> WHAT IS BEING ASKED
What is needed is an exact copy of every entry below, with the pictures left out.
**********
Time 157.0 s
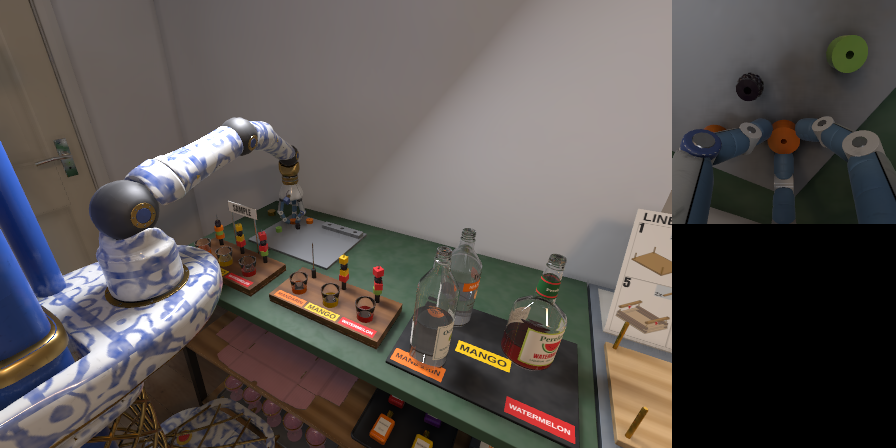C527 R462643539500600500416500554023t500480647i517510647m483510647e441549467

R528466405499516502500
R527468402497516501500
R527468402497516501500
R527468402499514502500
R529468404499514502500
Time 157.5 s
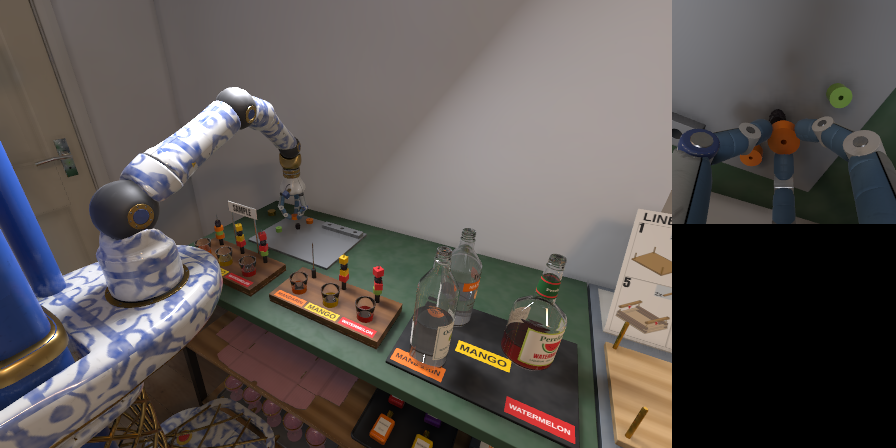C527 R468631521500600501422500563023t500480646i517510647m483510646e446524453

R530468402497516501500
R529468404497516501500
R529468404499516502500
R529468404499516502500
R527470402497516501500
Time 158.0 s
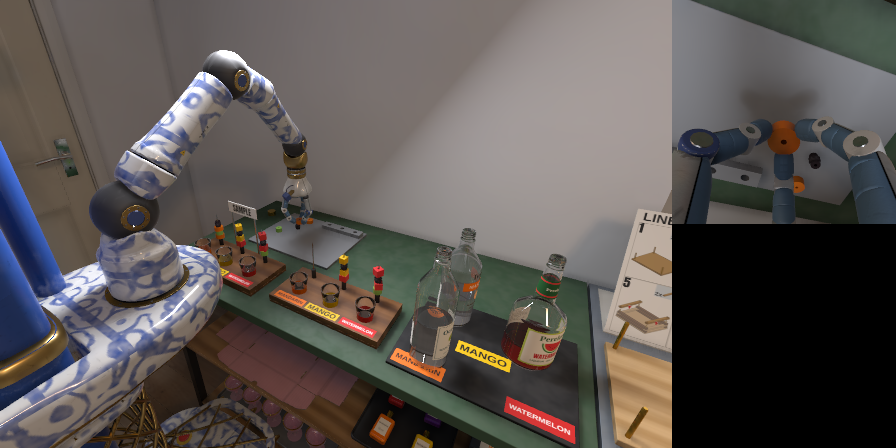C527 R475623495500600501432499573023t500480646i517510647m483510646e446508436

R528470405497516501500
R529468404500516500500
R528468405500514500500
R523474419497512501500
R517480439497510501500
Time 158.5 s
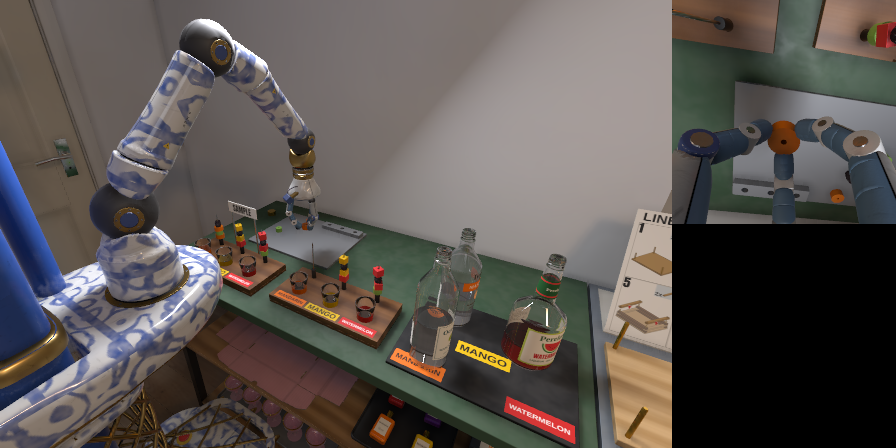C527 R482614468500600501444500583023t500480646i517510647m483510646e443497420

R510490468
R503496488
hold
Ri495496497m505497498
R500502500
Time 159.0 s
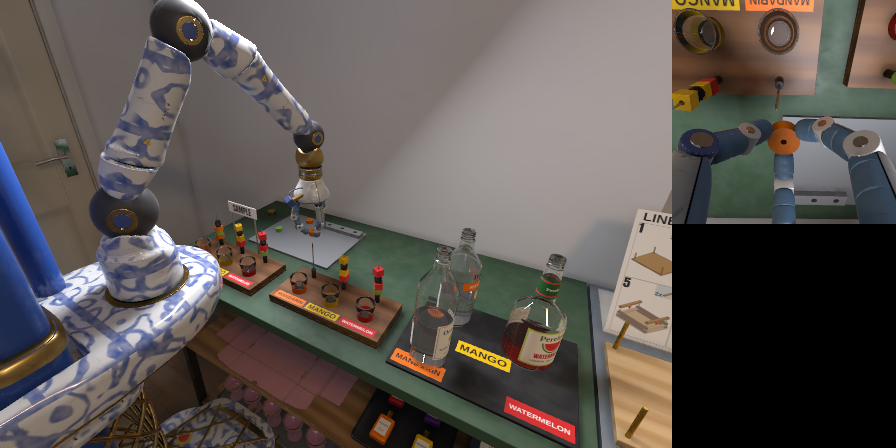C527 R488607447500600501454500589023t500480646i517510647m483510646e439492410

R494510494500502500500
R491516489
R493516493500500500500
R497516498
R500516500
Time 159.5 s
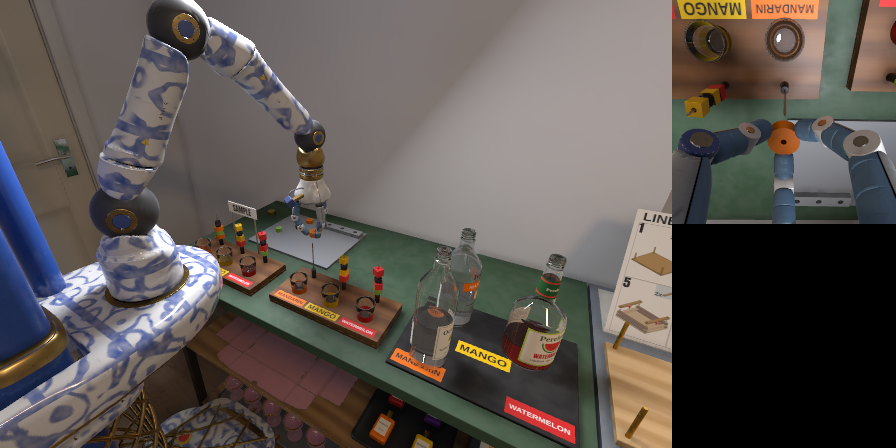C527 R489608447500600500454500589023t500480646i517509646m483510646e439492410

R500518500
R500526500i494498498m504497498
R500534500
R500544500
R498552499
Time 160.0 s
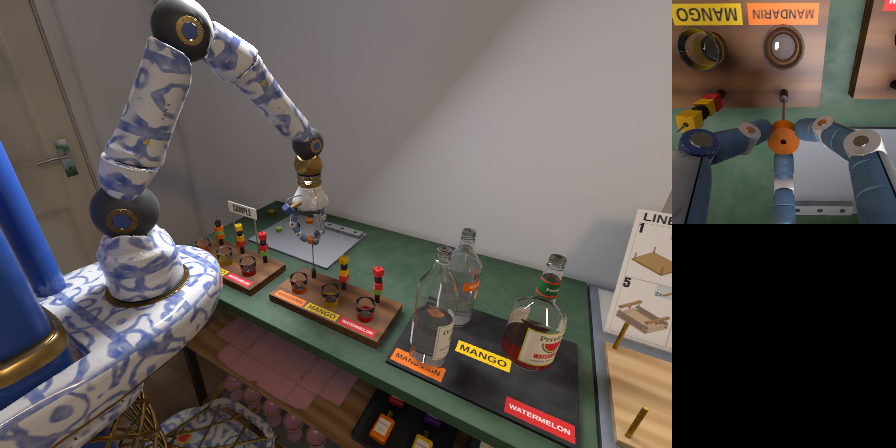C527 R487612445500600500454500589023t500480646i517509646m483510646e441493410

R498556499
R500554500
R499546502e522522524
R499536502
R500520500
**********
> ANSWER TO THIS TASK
Time 157.0 s
C527 R462643539500600500416500554023t500480647i517510647m483510647e441549467

R528466405499516502500
R527468402497516501500
R527468402497516501500
R527468402499514502500
R529468404499514502500
Time 157.5 s
C527 R468631521500600501422500563023t500480646i517510647m483510646e446524453

R530468402497516501500
R529468404497516501500
R529468404499516502500
R529468404499516502500
R527470402497516501500
Time 158.0 s
C527 R475623495500600501432499573023t500480646i517510647m483510646e446508436

R528470405497516501500
R529468404500516500500
R528468405500514500500
R523474419497512501500
R517480439497510501500
Time 158.5 s
C527 R482614468500600501444500583023t500480646i517510647m483510646e443497420

R510490468
R503496488
hold
Ri495496497m505497498
R500502500
Time 159.0 s
C527 R488607447500600501454500589023t500480646i517510647m483510646e439492410

R494510494500502500500
R491516489
R493516493500500500500
R497516498
R500516500
Time 159.5 s
C527 R489608447500600500454500589023t500480646i517509646m483510646e439492410

R500518500
R500526500i494498498m504497498
R500534500
R500544500
R498552499
Time 160.0 s
C527 R487612445500600500454500589023t500480646i517509646m483510646e441493410

R498556499
R500554500
R499546502e522522524
R499536502
R500520500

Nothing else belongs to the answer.